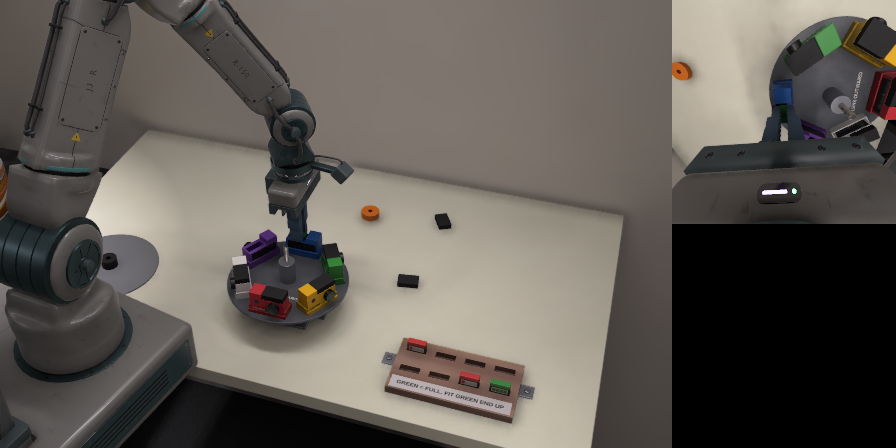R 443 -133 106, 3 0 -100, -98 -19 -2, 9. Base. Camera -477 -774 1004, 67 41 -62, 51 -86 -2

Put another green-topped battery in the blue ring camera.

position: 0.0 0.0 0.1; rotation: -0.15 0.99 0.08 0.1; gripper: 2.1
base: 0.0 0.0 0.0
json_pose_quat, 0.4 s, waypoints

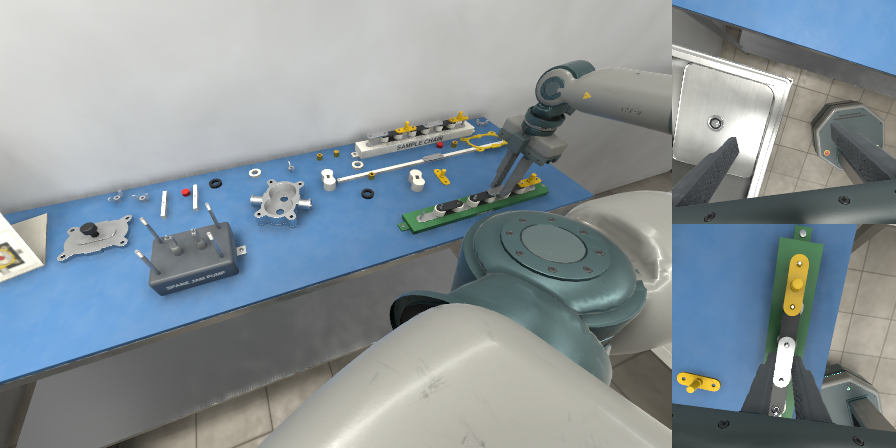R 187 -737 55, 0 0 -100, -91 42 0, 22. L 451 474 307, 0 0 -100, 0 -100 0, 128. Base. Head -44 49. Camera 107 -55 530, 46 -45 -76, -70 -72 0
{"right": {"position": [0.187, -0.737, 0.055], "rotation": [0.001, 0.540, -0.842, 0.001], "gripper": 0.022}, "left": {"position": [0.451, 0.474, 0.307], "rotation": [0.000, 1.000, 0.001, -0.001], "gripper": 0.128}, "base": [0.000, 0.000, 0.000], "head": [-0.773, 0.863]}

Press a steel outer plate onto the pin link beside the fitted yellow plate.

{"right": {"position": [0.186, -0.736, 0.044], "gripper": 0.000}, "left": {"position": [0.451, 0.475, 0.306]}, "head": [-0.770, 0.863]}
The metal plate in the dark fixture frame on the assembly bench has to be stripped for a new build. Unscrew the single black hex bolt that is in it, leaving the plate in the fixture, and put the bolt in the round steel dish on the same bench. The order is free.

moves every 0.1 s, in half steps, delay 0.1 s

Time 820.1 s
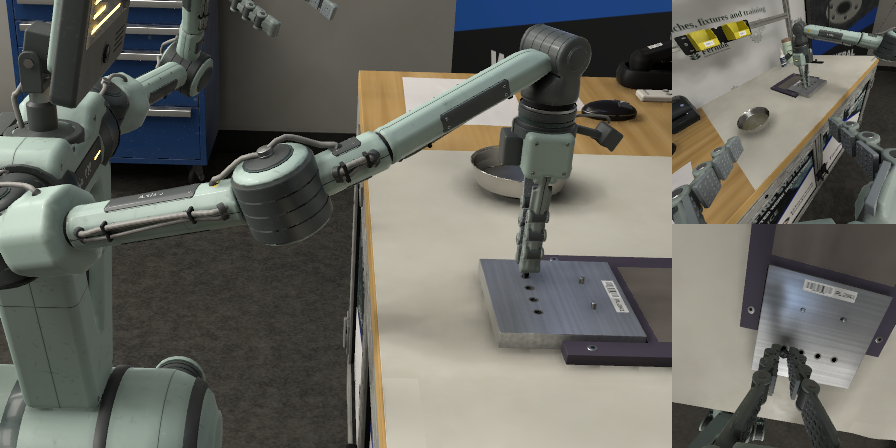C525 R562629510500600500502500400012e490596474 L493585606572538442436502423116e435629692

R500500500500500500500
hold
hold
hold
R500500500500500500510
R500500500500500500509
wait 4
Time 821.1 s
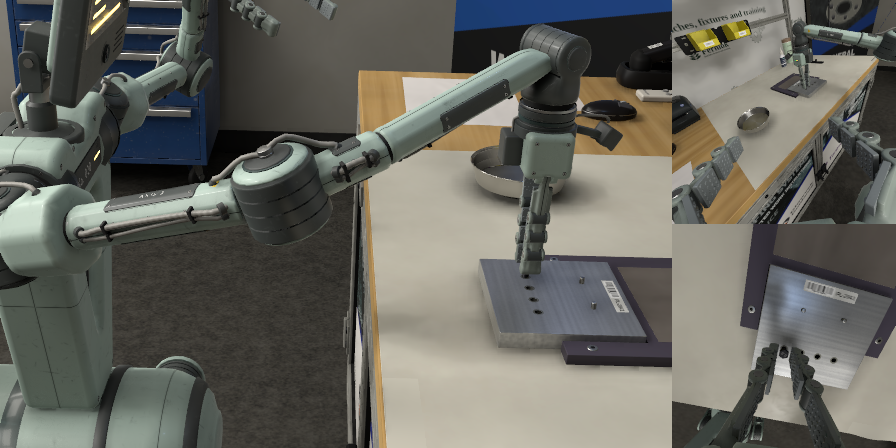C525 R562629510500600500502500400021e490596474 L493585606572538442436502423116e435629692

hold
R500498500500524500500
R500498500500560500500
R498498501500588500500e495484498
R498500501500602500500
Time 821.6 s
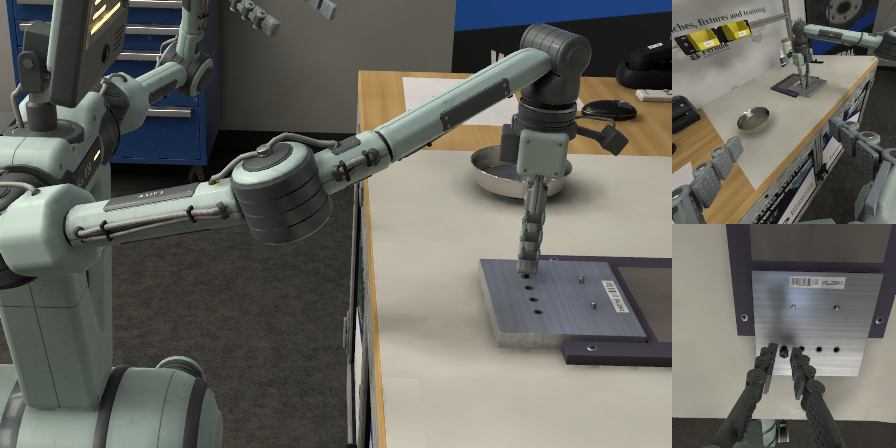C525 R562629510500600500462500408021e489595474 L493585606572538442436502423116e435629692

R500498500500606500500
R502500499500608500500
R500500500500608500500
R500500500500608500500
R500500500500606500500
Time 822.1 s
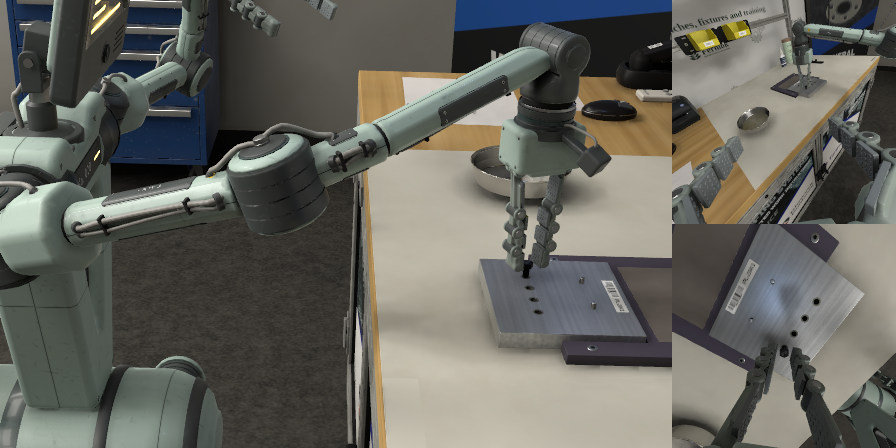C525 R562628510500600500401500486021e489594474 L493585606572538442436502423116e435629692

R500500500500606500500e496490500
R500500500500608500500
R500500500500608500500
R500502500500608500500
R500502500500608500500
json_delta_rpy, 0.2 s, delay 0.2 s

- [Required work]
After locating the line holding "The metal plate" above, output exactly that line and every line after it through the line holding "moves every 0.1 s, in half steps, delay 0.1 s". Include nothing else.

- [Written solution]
The metal plate in the dark fixture frame on the assembly bench has to be stripped for a new build. Unscrew the single black hex bolt that is in it, leaving the plate in the fixture, and put the bolt in the round steel dish on the same bench. The order is free.

moves every 0.1 s, in half steps, delay 0.1 s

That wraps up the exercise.